A prompt definition includes:

  • name: Unique identifier for the prompt
  • description: Optional human-readable description
  • arguments: Optional list of arguments for customization

PromptMessage

Messages in a prompt can contain:

  • role: Either “user” or “assistant” to indicate the speaker
  • content: One of the following content types:

Text Content

Text content represents plain text messages:

{
  "type": "text",
  "text": "The text content of the message"
}

This is the most common content type used for natural language interactions.

Image Content

Image content allows including visual information in messages:

{
  "type": "image",
  "data": "base64-encoded-image-data",
  "mimeType": "image/png"
}

The image data MUST be base64-encoded and include a valid MIME type. This enables multi-modal interactions where visual context is important.

Embedded Resources

Embedded resources allow referencing server-side resources directly in messages:

{
  "type": "resource",
  "resource": {
    "uri": "resource://example",
    "mimeType": "text/plain",
    "text": "Resource content"
  }
}

Resources can contain either text or binary (blob) data and MUST include:

  • A valid resource URI
  • The appropriate MIME type
  • Either text content or base64-encoded blob data

Embedded resources enable prompts to seamlessly incorporate server-managed content like documentation, code samples, or other reference materials directly into the conversation flow.

Error Handling

Servers SHOULD return standard JSON-RPC errors for common failure cases:

  • Invalid prompt name: -32602 (Invalid params)
  • Missing required arguments: -32602 (Invalid params)
  • Internal errors: -32603 (Internal error)
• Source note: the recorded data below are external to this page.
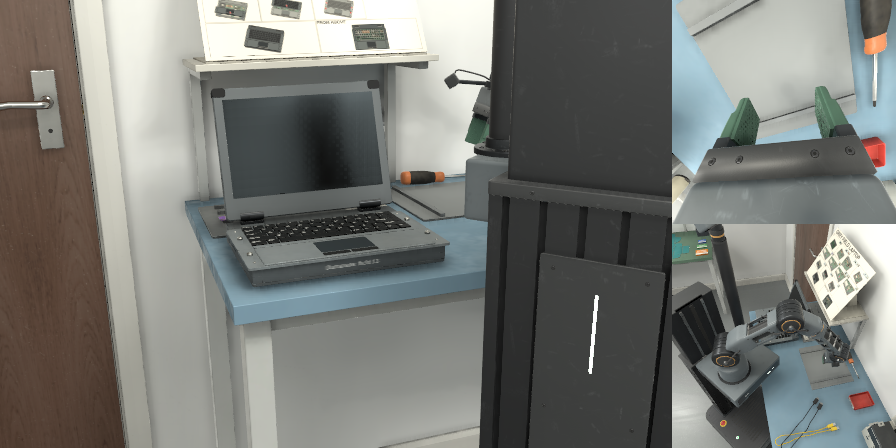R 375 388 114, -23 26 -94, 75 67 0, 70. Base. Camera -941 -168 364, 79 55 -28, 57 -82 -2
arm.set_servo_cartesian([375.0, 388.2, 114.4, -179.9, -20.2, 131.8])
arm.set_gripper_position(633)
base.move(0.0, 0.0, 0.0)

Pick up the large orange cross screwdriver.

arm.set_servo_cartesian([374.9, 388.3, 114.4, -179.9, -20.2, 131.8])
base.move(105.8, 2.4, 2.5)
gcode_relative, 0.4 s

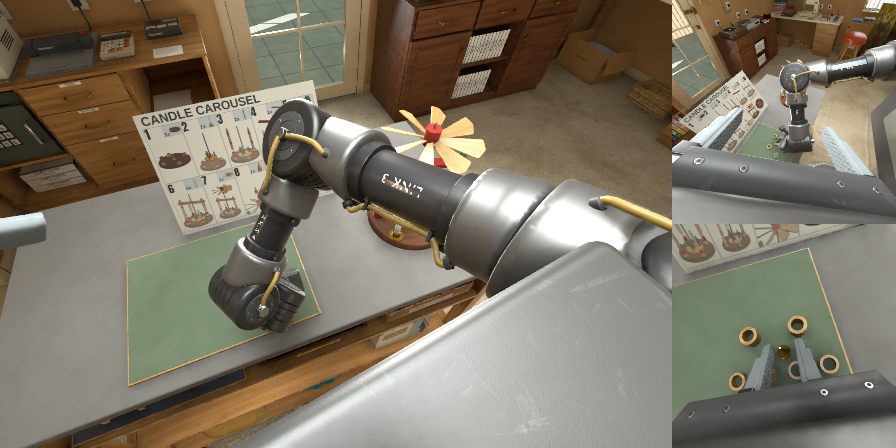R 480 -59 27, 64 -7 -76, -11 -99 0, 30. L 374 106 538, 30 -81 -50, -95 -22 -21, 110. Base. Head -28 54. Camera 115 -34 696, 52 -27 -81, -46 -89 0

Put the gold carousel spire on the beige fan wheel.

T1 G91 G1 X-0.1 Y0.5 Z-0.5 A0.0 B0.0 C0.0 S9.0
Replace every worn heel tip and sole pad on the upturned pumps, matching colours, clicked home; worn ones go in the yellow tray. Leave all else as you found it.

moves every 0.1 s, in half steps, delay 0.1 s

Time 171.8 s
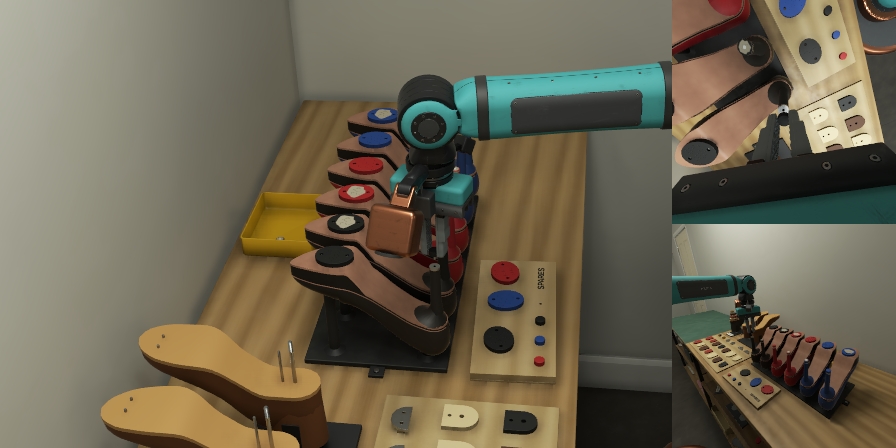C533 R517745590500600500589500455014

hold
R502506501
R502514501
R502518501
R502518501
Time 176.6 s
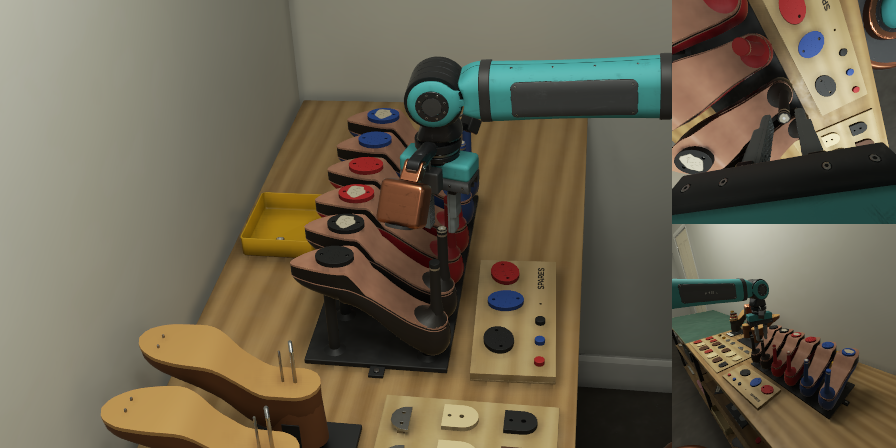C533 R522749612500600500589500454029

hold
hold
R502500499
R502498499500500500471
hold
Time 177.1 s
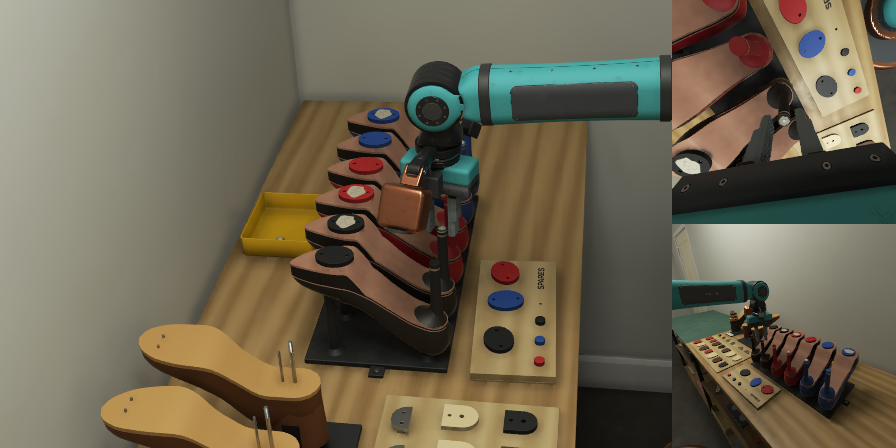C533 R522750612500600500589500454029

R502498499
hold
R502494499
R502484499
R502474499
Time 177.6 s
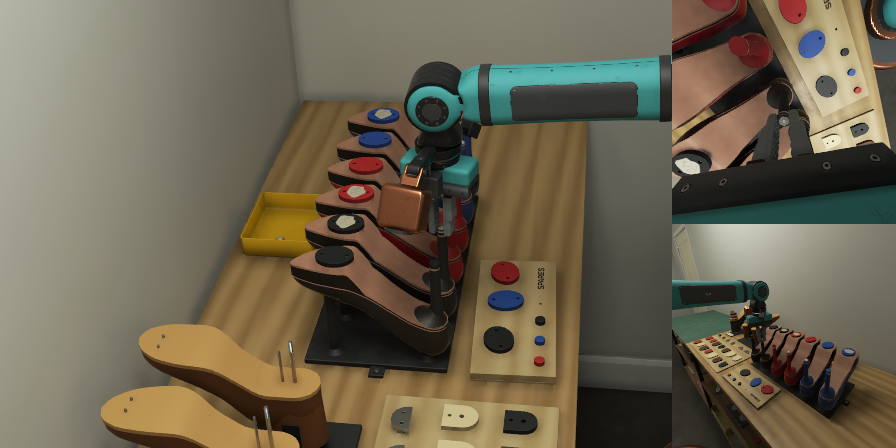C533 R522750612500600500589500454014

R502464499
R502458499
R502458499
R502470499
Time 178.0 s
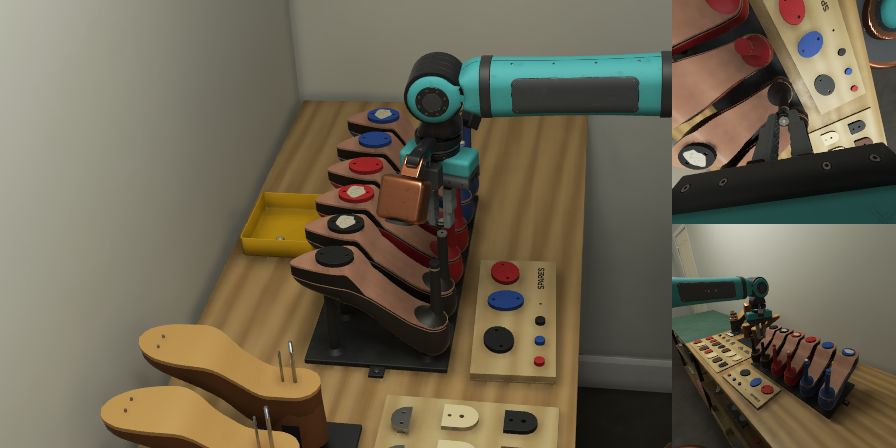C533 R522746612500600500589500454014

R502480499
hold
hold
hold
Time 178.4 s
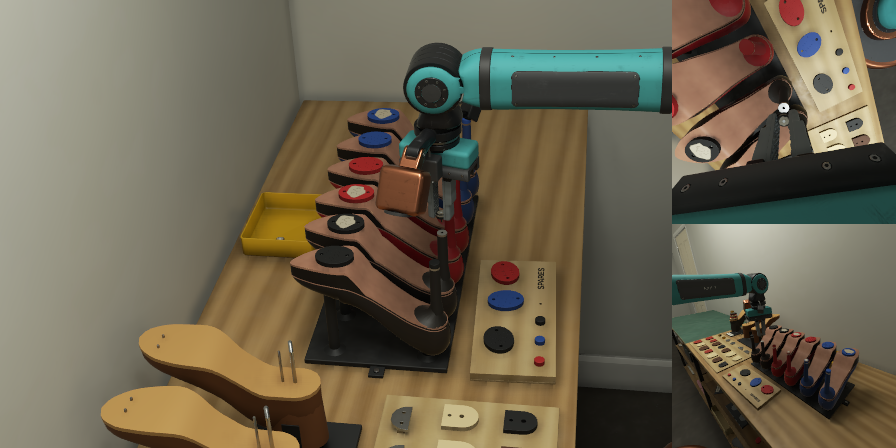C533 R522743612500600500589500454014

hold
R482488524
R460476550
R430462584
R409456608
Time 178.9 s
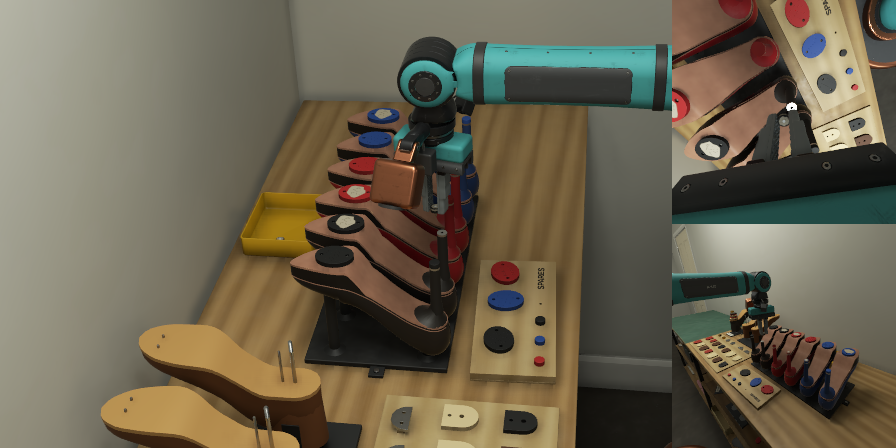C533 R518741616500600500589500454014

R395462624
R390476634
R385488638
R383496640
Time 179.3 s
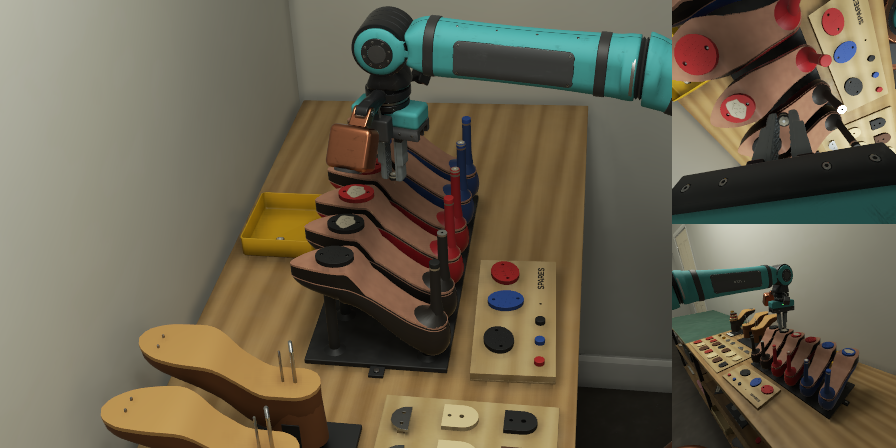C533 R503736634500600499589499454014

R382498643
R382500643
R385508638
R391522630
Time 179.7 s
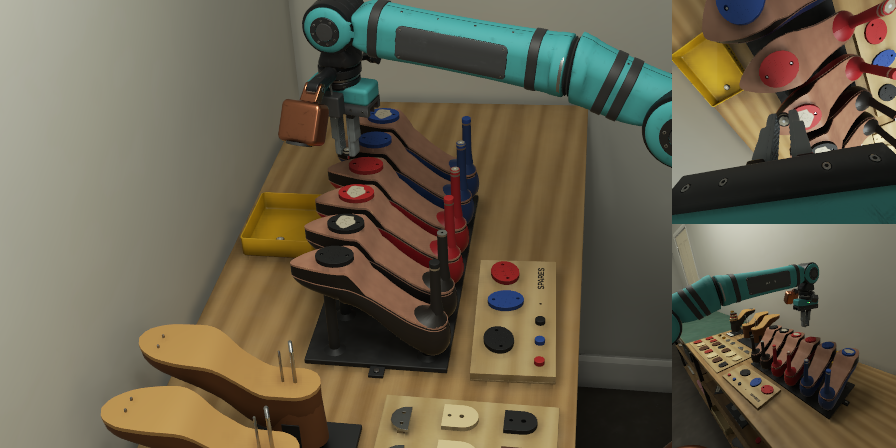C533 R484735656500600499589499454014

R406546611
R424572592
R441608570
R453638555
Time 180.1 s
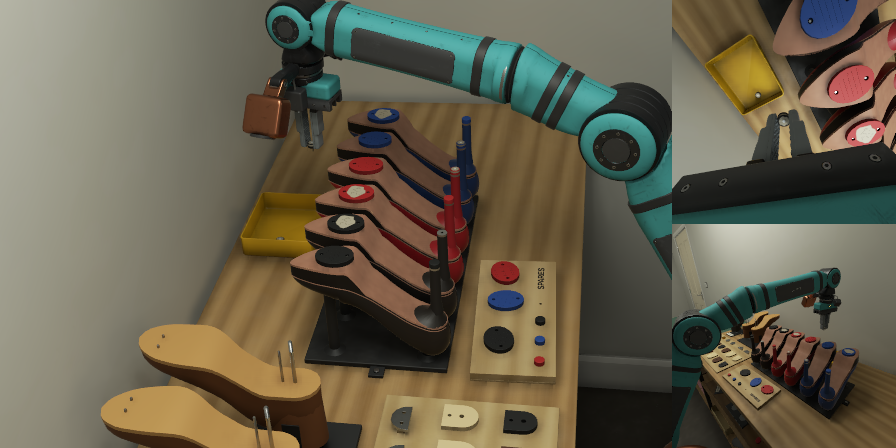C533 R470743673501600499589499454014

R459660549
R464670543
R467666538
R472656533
Implementation Considerations

  1. Servers SHOULD validate prompt arguments before processing
  2. Clients SHOULD handle pagination for large prompt lists
  3. Both parties SHOULD respect capability negotiation

Security

Implementations MUST carefully validate all prompt inputs and outputs to prevent injection attacks or unauthorized access to resources.